Liposomes, nanobolites with fatty cover and insulin particles inside, manage to deceive the immune system of diabetic mice.Its immune system systematically destroys beta cells, those in charge of generating insulin, and those injected liposomes near the pancreas get the autoimmune reaction suffered by diabetics to modulate and that the attack against their own cells ceases.
It is a finding of the Diabetes immunology Group of Can Ruti and the Icrea Group of the Institut Català de Nanociència i nanotechnology (ICN2).The two groups have patented this concept of treatment, which are convinced that it is a great step to achieve a future vaccine that stops the self -destructive process that is type 1 diabetes, which forces to get insulin several times the day.

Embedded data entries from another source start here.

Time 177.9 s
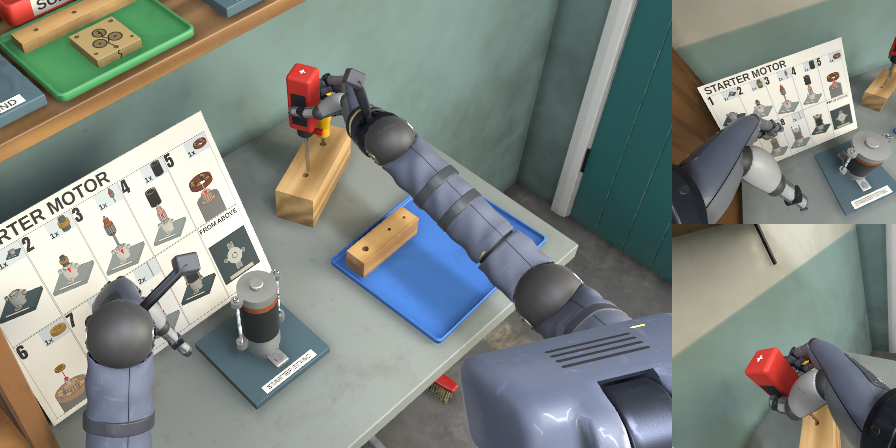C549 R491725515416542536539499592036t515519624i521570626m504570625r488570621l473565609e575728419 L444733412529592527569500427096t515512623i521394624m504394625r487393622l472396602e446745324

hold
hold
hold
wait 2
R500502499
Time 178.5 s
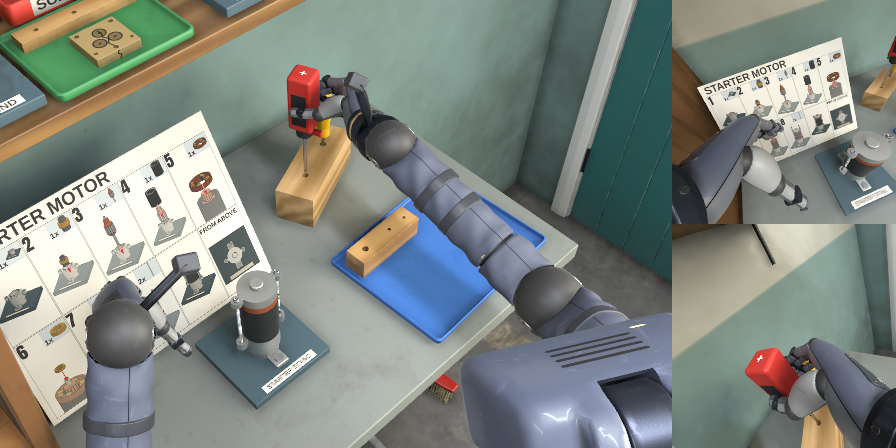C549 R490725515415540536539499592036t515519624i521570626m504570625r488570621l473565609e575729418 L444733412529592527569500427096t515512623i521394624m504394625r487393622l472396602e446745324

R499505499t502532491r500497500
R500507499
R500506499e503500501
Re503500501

The results with diabetic mice (a species that is born with that disease) appear in the scientific journal PLOS One. “The next step is to do the same tests in in vitro human cells and also try to cure diabetic mice, repeat the process not onlyTo stop destruction, but to reverse the disease, achieve the regeneration of these beta cells that do not manufacture insulin, ”describes the main researcher the study, Marta Vives, head of the Can Ruti Diabetes Imbetes Imbetes Group.Patients from the Can Ruti hospital will probably participate.And they also want to do another study to refine guidelines and doses and open the possibility of making each patient.
The immune failure in diabetes occurs because beta cé-lulas when they die naturally do not emit sufficient signal to the immune system that it is not uncommon.In people - and mice - that develop diabetes, the immune system reads those cells that die as an alert, so lymphocytes begin to attack all their beta cells.After time, the pancreas almost does not manufacture insulin.
The micropoliposomes that have tried - and have shown that they work in the mice - are covered with fortatidisliserina, a compound that emits similar signals to those that should emit their own beta cells when they begin to die.And inside they carry insulin pieces.They emit, in short, a signal of tolerance towards insulin producers imitating normal system behavior."So they act as a vaccine, but not to increase the reaction, but to stop it," explains Vives.
Diabetes affects approximately 0.3% of the population, a figure that grows 4% every year, and is not always easy to control by clicking several times a day.The destruction of beta cells prevents the essential insulin from processing glucose.